A healthy adult makes about 2 million blood cells every second. Ninety-nine percent are oxygen-carrying red blood cells — the other one percent are platelets and various white blood cells of the immune system. How all these different kinds of blood cells derive from "hematopoietic" stem cells in our bone marrow is the subject of intense research. However, most studies focus on that one percent — immune cells.
"It's a bit odd, but because red blood cells are enucleated and therefore hard to track by genetic markers, their production has been more or less ignored by the vast number of studies in the past couple of decades."
Camilla Forsberg PhD, Professor, Biomolecular Engineering, Baskin School of Engineering, University of California Santa Cruz, USA.
In a new study, published March 21 in Stem Cell Reports, Forsberg's lab overcame technical obstacles and put together a thorough accounting of blood cells from hematopoietic stem cells. Important research for understanding diseases such as anemia, and blood cancers such as leukemias and lymphomas.
"We're trying to understand the balance of production of blood cells and immune cells, which goes wrong in many kinds of disorders," explains Forsberg.
How hematopoietic stem cells give rise to mature blood cells involves knowing how multiple progenitor cells progressively commit to a specific fate as cells mature. A major decision is whether to become lymphoid progenitor cells, that give rise to white blood cells called lymphocytes, or myeloid progenitor cells, that give rise to other kinds of white blood cells, red blood cells and platelets. The majority of cells in bone marrow are myeloid.
Quantitative analyses of mature hematopoietic stem cells (HSCs) and multiple hematopoietic progenitor populations — by the absolute numbers of mature cell types produced by each progenitor cell, reveals a striking erythroid dominance. This new insight prompts an erythroid-focused model of differentiation.
The new study found all progenitor cells with myeloid potential produce far more red blood cells than any other cell type. Surprising, as in many previous studies progenitor cells grown in cell cultures ("in vitro") had limited capacity to produce red blood cells and platelets. Forsberg believes those results were an artifact of culturing conditions.

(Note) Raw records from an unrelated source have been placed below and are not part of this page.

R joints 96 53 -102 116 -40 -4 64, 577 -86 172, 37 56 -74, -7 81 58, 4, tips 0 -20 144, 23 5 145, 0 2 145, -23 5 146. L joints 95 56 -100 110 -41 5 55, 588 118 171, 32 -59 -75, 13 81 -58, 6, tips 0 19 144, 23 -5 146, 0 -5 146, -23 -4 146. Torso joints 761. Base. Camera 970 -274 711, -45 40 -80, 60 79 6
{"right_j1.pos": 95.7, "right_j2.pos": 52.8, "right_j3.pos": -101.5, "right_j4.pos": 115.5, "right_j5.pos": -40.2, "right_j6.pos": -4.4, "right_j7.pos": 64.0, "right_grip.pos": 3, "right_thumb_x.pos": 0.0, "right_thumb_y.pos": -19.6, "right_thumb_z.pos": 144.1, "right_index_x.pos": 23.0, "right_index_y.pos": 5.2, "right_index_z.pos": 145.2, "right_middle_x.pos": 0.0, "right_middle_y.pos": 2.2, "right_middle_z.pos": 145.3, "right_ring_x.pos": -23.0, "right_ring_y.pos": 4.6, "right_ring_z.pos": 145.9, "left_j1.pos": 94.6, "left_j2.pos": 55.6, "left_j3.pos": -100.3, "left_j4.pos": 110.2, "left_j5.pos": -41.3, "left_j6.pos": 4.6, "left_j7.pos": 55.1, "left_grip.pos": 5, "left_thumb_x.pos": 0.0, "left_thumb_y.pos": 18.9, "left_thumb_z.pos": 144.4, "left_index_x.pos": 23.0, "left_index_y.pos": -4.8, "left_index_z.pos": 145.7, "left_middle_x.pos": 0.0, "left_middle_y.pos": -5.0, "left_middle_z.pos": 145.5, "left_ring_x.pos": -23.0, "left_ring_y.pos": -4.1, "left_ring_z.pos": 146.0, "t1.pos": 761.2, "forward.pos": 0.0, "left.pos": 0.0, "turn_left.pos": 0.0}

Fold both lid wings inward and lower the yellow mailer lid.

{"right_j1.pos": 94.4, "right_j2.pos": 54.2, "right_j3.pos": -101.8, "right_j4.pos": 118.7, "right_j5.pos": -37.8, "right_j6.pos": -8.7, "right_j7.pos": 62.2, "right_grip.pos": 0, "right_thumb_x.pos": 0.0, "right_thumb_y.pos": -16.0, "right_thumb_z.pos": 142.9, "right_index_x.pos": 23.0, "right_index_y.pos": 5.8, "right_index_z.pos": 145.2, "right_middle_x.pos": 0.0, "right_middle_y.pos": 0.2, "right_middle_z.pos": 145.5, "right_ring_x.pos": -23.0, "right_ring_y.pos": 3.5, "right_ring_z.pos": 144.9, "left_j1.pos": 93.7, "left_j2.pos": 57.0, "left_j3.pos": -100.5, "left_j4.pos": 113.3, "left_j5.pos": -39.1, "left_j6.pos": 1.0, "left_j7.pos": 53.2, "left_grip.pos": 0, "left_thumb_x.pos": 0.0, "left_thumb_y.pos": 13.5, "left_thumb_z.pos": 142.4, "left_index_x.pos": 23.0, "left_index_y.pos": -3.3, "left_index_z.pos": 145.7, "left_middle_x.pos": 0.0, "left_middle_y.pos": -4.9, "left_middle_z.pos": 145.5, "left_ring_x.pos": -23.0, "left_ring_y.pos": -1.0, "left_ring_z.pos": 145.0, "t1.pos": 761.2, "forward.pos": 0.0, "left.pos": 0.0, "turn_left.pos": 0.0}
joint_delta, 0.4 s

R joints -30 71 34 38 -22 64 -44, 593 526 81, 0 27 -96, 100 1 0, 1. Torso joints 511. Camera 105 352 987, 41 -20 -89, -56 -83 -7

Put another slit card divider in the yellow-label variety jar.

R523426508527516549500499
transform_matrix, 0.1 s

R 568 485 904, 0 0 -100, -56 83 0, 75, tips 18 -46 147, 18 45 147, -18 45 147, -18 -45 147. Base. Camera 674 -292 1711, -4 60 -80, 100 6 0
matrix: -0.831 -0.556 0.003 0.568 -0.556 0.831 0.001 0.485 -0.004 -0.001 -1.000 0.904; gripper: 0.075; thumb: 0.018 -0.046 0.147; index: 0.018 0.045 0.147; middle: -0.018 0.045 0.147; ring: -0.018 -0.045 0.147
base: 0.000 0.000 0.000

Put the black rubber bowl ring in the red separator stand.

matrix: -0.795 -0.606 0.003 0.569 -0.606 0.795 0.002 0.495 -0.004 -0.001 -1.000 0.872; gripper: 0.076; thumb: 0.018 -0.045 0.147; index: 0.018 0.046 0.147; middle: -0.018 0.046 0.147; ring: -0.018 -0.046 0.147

"It's been hard to make sense of a lot of those [previous] experiments, because we know our bodies need to make a lot of red blood cells and platelets. Our results show that these progenitor cells retain a lot of red blood cell potential. In fact, we propose that red blood cell production is the default [hematopoietic stem cell] pathway."
Camilla Forsberg PhD
In experiments led by first author Scott Boyer (graduate student), researchers transplanted different progenitor cell populations into mice in order to track production of red blood cells, platelets (the second largest blood cell type) and immune cells. Boyer also transplanted single progenitor cells — and then identified the blood and immune cells produced by those single cells.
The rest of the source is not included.